Today, premium costs are up over $1,000 per family, 20 million are at risk of losing their current health insurance (i.e. the Doctors they “like” and would prefer to keep), 48% of businesses aren’t hiring to brace for rising health care costs and latent tax increases – which will amount to an $813 billion hit on middle class families and job creators, and by 2021, the Congressional Budget Office estimates there will be 800,000 fewer jobs because of the President’s health law. In addition, Obamacare’s cost projections have ballooned from $938 billion to $2.6 trillion over the next decade.
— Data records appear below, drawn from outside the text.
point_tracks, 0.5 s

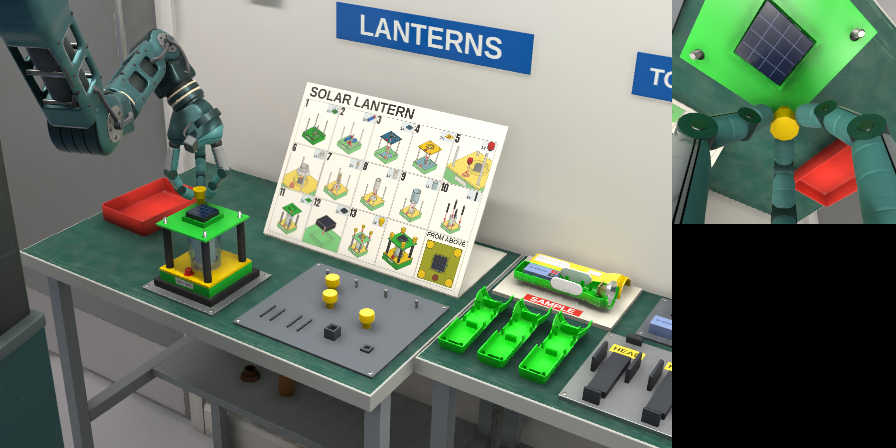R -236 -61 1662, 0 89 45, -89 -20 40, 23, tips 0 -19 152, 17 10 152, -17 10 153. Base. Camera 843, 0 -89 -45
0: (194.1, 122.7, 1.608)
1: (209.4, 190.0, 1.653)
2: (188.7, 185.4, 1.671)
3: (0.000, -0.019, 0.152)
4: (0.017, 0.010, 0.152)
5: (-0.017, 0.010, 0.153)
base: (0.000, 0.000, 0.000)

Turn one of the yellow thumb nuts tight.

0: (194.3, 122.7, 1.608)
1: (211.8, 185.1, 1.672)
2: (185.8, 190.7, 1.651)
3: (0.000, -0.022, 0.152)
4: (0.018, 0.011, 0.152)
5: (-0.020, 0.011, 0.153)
Republicans in the House will not stand by and let this happen, nor tolerate the defense of such epic failure. We have voted time and again to repeal, defund, and dismantle Obamacare, and we’ve been successful in halting three of its programs and cutting $305 million from the IRS’s budget to implement some of the law’s tax provisions. And we must not stop in this effort until the remainder of the law is sent to the ash heap of history where the American people, and future generations, will be shielded from its costs.
The Supreme Court definitively ruled last month that Obamacare’s unprecedented individual insurance mandate is, in fact, a tax, despite promises to the contrary and assurances that the middle class would be spared from any such increases under an Obama Administration. To levy this middle class tax increase in the middle of a recession is mind-boggling since the President rightly said in 2009, “the last thing you want to do is raise taxes in the middle of a recession because that would…take more demand out of the economy and put businesses in a further hole.” As if to prove his point, June’s unemployment figures show the effect imminent taxes have on an already ailing economy and provide every incentive to scrap Obamacare and begin fresh with real health care reform that recognizes the importance of a strong job market in ensuring health security for the American people.
Obamacare helped bring us the longest stretch of high unemployment since the Great Depression. Therefore, should we not take a different tack? The plurality of Americans who believe Obamacare will hurt the economy and the 53% of all political persuasions who favor the repeal of Obamacare certainly seem to think so. Add to them the twenty-six states that challenged Obamacare’s constitutionality and Florida, Texas, South Carolina, Mississippi, Louisiana, and Wisconsin that have already indicated their unwillingness to shoulder the law’s cost burdens by implementing its prescribed state Medicaid expansion.
Health care reform is critically important, but the federal government has failed as its champion by attempting to supplant the role of doctors and patients in the health care relationship in naming itself and its bureaucrats as the unquestionable arbiters of patient care. It is out of respect for this relationship and for the hard-fought earnings of taxpayers that I cast my 32nd vote to repeal Obamacare this week. If we are serious about removing barriers to job creation, growing the economy, and sparing the American people the weight of massive new taxes, supporting the full repeal of Obamacare is critical.
Republicans in Congress are still committed to working with the American people to find patient-centered health care solutions that improve the quality and affordability of care and ensure more Americans have access to the best health services the free market can provide. Obamacare, as we have already seen, is not that solution. Only those committed to defending failure would argue otherwise.